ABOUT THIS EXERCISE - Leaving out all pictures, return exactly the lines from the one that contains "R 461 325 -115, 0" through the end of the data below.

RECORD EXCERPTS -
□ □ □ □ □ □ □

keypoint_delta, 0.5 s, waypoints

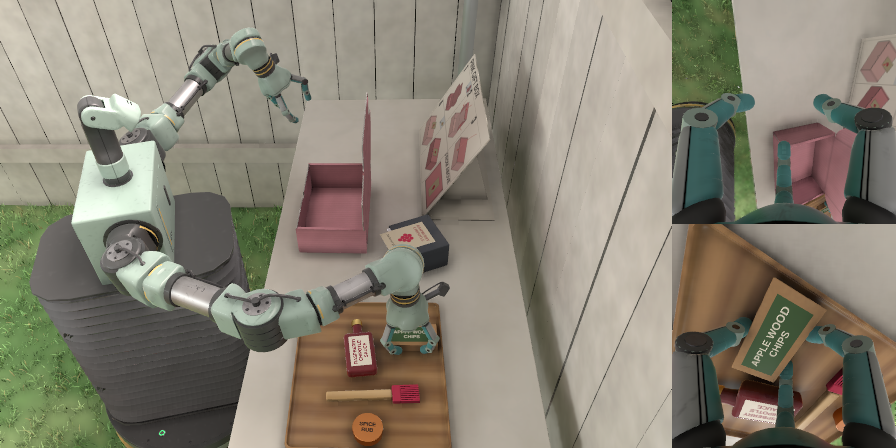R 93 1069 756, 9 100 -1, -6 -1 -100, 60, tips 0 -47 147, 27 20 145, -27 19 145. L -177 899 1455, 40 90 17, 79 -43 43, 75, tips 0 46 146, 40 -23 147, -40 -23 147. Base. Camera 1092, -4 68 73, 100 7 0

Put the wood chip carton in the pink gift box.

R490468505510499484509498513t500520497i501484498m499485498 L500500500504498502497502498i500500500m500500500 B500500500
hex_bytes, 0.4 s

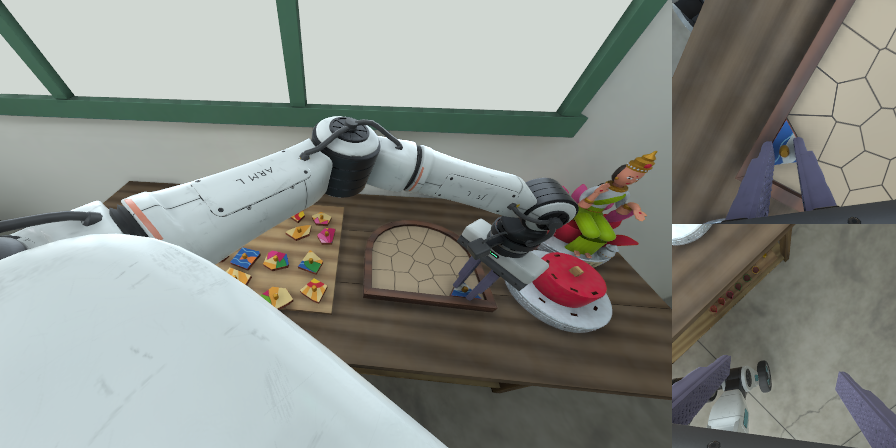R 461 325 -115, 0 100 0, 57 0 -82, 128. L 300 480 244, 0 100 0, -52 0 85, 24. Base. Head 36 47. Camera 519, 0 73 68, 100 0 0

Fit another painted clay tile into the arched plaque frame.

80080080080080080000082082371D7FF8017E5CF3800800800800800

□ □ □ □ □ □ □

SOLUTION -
R 461 325 -115, 0 100 0, 57 0 -82, 128. L 300 480 244, 0 100 0, -52 0 85, 24. Base. Head 36 47. Camera 519, 0 73 68, 100 0 0

Fit another painted clay tile into the arched plaque frame.

80080080080080080000082082371D7FF8017E5CF3800800800800800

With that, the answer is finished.